= Bloemfontein Municipality v Jacksons =

South African legal case

Bloemfontein Municipality Appellant v Jacksons Limited Respondent is an important case in South African property law. Heard in the Appellate Division in Bloemfontein on March 15 and April 5, 1929, it established the principle that, where a third party has not taken reasonable steps to protect his property from the lessor's tacit hypothec, the courts will infer that the property was brought onto the leased premises with the implied knowledge and consent of that party.

== Facts ==
"S" bought furniture under a hire-purchase agreement from Jacksons, whereby the latter reserved ownership until payment of the last instalment. "S" subsequently moved to Bloemfontein and leased a house from the municipality.
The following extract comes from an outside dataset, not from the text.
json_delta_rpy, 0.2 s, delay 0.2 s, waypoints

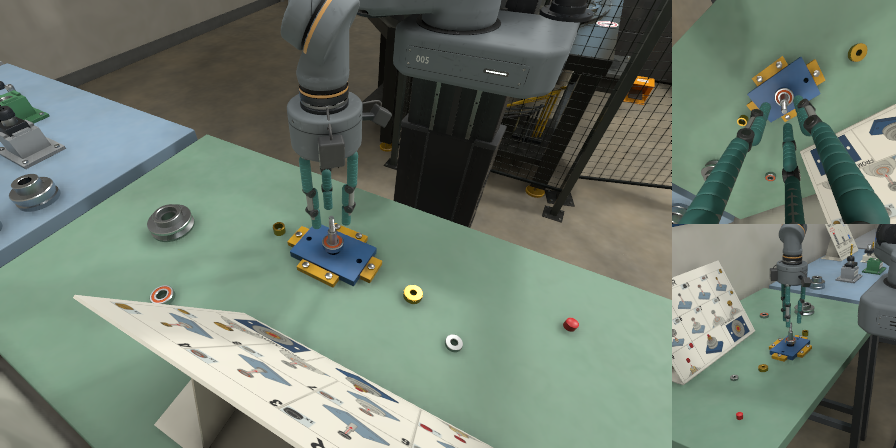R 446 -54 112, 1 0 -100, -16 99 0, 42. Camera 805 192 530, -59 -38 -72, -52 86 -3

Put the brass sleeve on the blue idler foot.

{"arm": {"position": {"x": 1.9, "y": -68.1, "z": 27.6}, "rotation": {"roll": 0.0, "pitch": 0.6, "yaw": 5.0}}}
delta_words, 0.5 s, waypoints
When "S" fell in arrears of rent, the municipality attached the furniture. Jacksons applied for an order that the furniture was not subject to the lessor's tacit hypothec; in other words, that the furniture had been brought to the premises without Jacksons's consent.

== Judgment ==
The court held that the furniture was indeed subject to the lessor's tacit hypothec. Had Jacksons taken reasonable steps to protect its property and to enquire as to its whereabouts, and as to where the purchaser was living, it could not have failed to obtain the necessary information, enabling it to give due notice to the new landlord. It had ample time to do this; under the circumstances, the inevitable inference was that the company had impliedly consented to the furniture's being subject to the tacit hypothec of the landlord. The furniture, therefore, had rightly been attached in execution.